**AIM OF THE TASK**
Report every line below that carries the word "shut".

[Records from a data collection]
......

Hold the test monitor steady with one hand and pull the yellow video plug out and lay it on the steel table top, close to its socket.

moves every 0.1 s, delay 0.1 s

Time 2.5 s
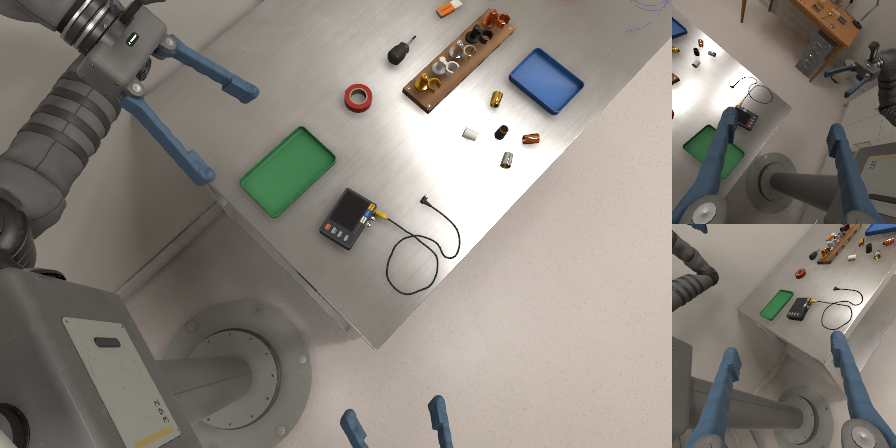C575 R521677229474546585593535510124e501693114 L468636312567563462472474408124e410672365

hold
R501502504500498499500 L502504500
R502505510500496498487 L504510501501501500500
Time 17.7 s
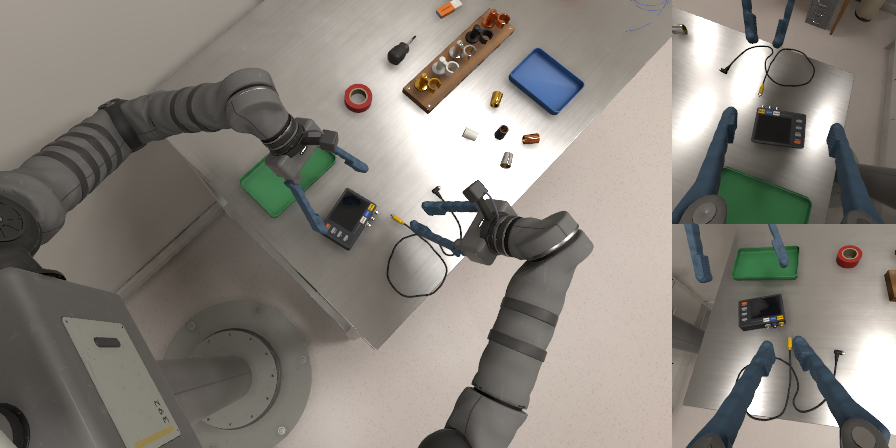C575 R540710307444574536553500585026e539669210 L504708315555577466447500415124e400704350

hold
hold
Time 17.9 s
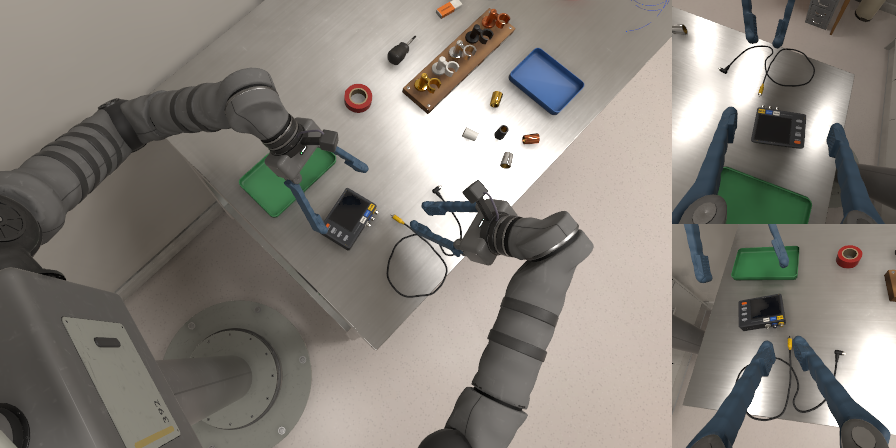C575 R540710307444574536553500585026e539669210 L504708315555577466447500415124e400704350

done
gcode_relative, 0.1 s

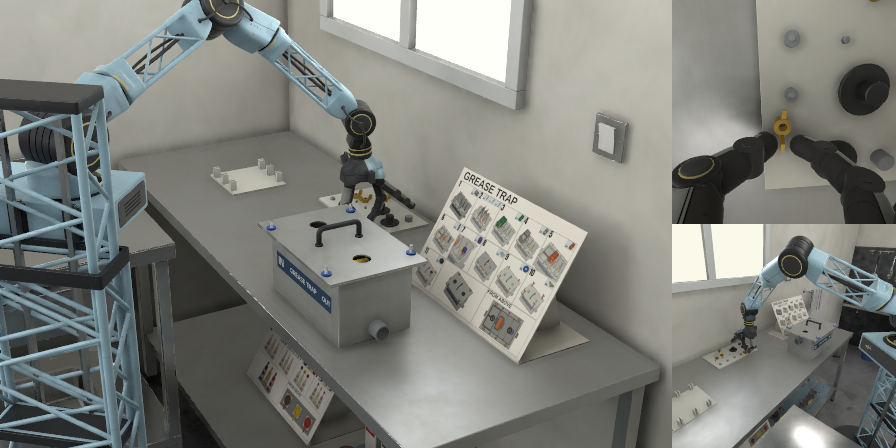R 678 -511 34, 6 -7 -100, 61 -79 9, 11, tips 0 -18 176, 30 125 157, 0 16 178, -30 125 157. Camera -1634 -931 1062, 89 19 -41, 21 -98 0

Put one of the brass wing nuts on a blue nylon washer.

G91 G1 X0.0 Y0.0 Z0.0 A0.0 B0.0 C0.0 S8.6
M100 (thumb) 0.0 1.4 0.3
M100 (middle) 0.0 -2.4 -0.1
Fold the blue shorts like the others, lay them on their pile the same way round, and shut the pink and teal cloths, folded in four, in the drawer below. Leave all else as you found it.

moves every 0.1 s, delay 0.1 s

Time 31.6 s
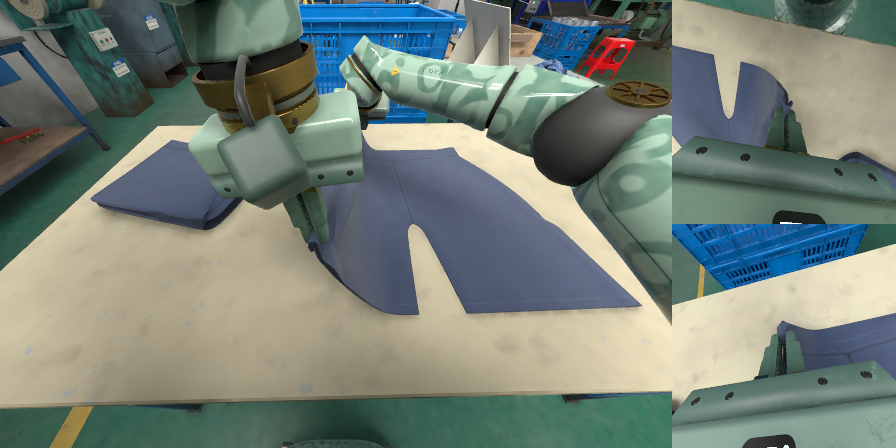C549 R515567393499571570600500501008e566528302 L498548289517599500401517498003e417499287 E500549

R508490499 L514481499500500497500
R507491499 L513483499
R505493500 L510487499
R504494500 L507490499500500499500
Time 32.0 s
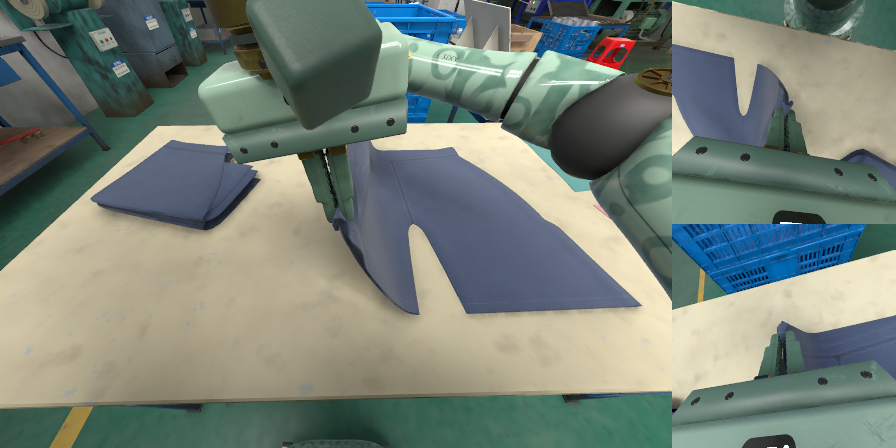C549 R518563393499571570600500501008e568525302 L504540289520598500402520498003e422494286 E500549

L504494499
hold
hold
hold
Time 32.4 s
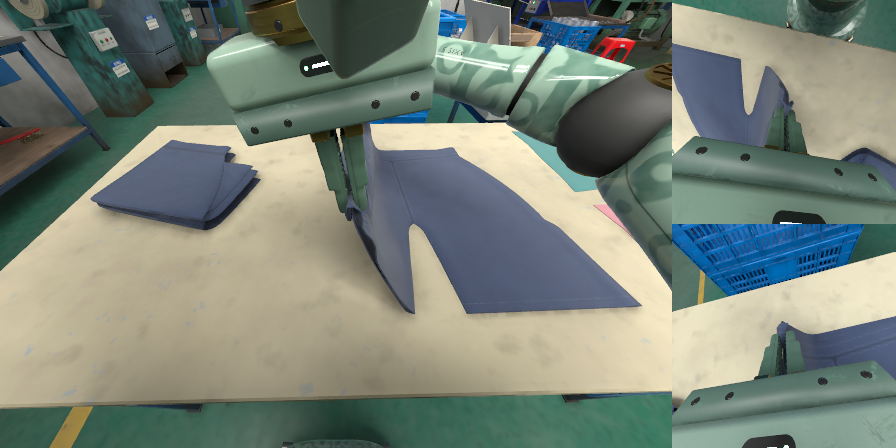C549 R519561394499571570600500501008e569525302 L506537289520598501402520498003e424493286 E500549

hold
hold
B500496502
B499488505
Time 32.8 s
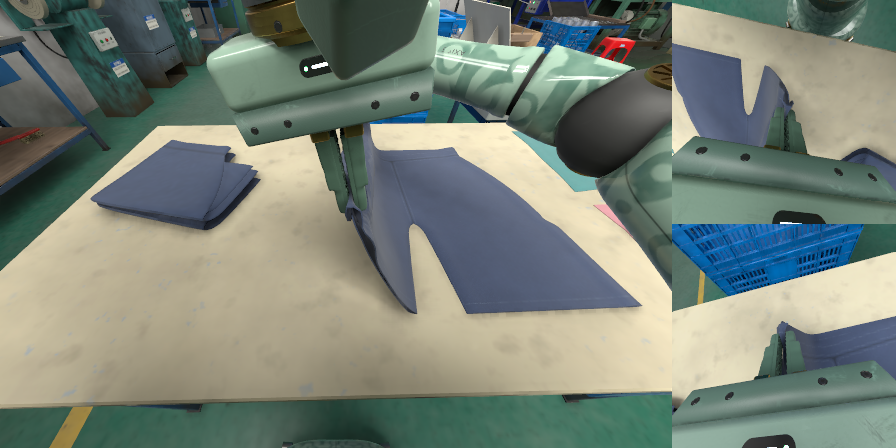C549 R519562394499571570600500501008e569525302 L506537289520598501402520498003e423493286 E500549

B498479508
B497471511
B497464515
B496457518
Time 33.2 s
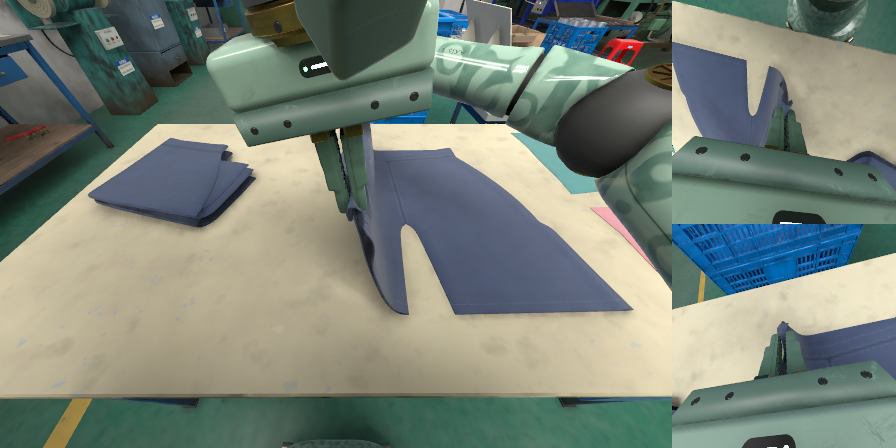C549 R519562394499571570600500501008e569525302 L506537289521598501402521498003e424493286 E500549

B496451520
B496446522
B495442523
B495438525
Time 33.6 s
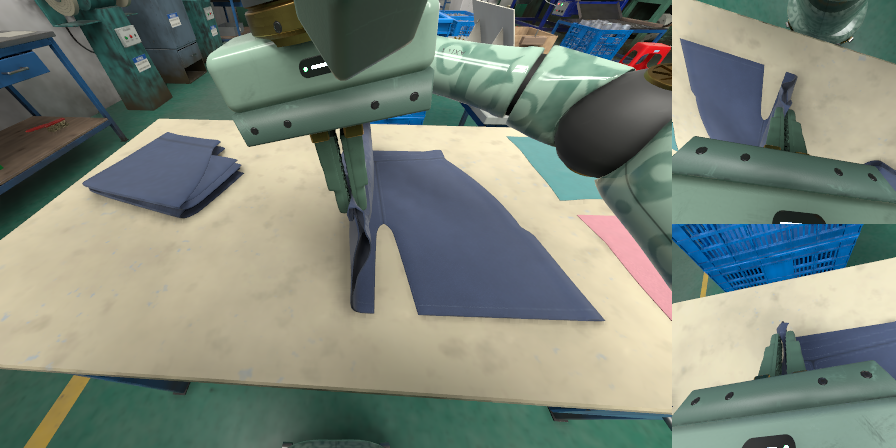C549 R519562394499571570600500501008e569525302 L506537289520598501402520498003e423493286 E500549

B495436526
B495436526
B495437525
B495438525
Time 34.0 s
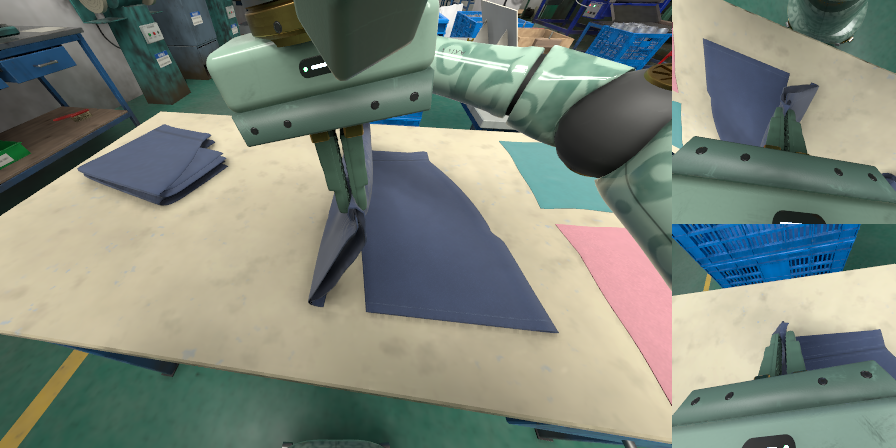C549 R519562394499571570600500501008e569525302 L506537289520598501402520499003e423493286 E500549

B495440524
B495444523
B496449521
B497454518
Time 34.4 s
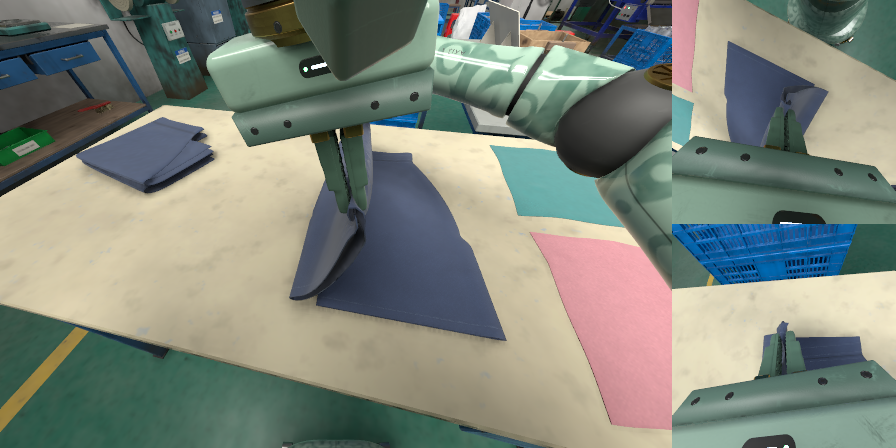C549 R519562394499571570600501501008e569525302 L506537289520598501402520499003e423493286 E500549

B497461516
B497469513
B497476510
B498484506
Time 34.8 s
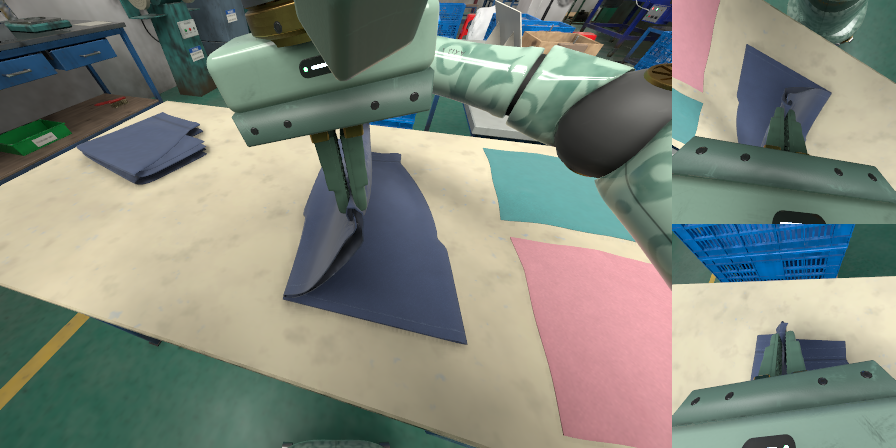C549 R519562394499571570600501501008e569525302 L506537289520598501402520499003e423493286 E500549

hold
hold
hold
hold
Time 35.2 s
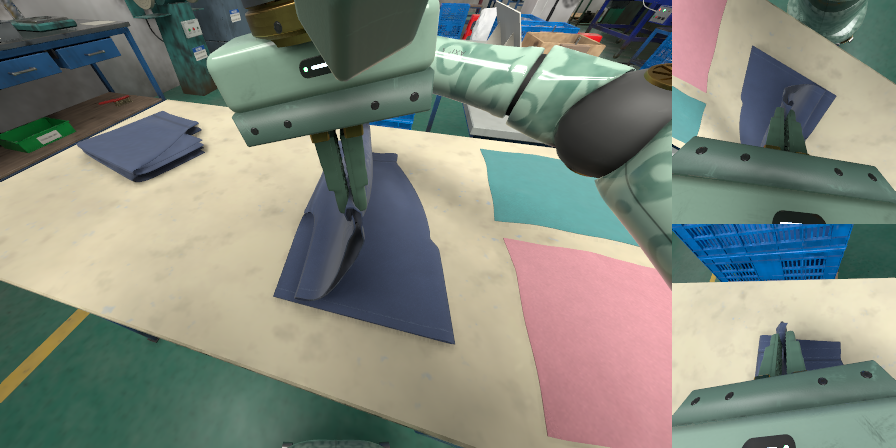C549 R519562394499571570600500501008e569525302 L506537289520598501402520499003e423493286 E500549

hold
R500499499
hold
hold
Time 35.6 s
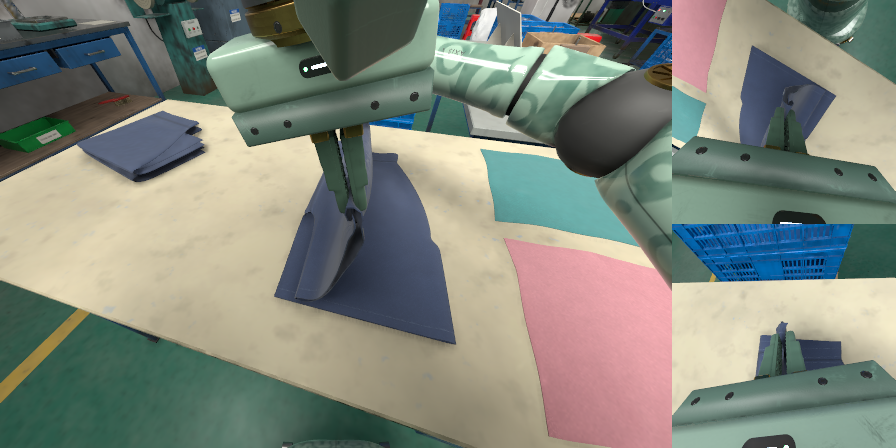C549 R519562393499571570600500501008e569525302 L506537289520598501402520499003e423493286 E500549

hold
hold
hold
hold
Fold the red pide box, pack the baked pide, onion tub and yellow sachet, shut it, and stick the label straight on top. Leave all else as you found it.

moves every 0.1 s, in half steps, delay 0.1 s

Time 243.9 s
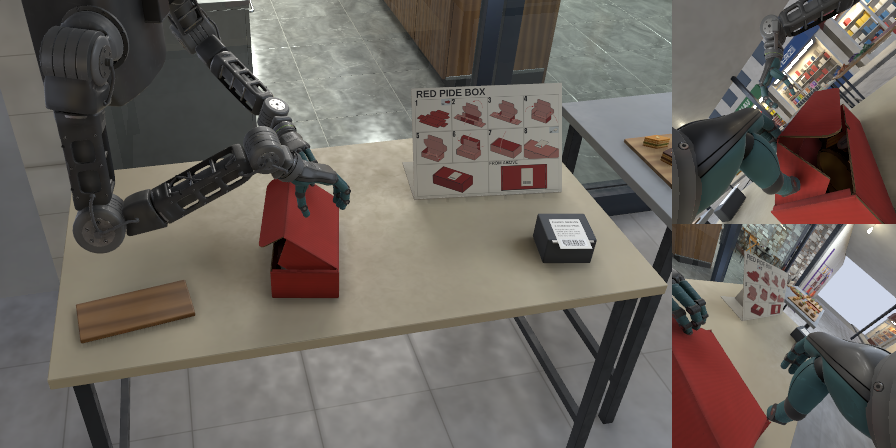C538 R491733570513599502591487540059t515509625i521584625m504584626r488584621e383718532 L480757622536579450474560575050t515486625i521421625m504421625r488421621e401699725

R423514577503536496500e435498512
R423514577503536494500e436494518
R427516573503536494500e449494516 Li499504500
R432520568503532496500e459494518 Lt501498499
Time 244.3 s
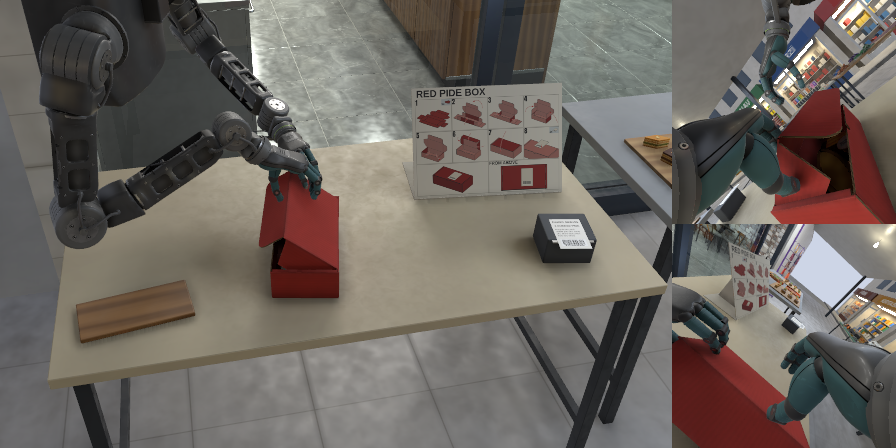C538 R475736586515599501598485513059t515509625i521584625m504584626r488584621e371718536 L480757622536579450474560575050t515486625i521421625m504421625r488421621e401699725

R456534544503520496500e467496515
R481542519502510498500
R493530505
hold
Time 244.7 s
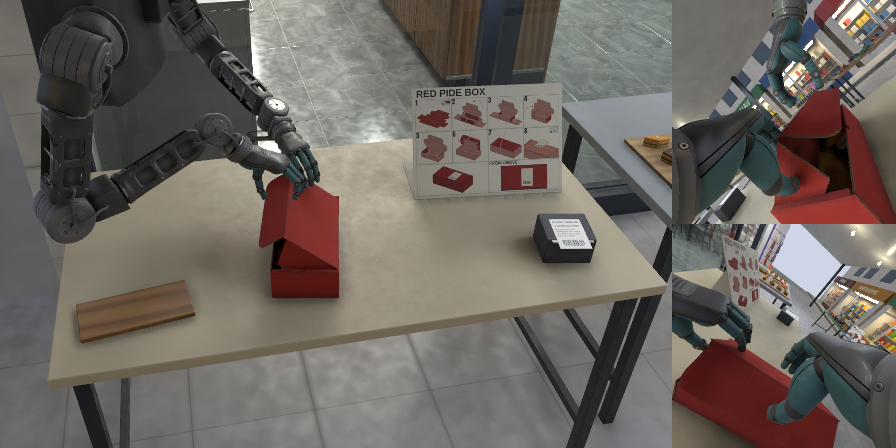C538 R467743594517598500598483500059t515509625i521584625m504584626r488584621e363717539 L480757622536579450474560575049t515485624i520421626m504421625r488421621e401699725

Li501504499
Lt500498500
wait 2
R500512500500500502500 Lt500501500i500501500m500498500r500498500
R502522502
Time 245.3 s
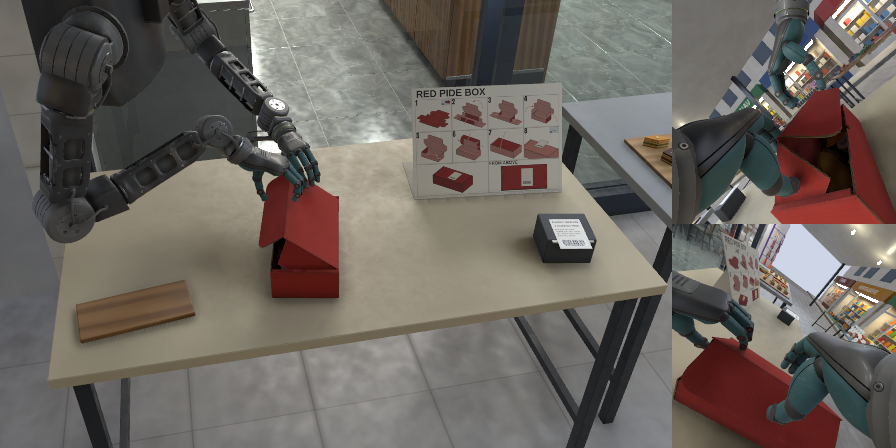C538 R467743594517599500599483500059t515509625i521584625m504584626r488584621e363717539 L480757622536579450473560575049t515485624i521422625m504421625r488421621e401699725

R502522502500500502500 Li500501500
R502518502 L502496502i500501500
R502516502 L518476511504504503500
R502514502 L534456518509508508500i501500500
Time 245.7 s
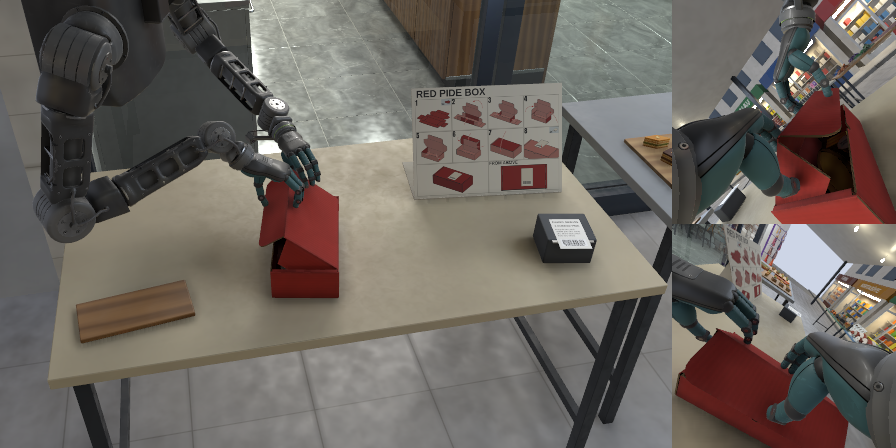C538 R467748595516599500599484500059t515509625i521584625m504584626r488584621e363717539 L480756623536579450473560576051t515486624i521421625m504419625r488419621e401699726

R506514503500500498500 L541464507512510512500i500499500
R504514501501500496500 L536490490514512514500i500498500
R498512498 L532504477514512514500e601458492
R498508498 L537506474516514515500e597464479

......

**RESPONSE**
Fold the blue shorts like the others, lay them on their pile the same way round, and shut the pink and teal cloths, folded in four, in the drawer below. Leave all else as you found it.
Fold the red pide box, pack the baked pide, onion tub and yellow sachet, shut it, and stick the label straight on top. Leave all else as you found it.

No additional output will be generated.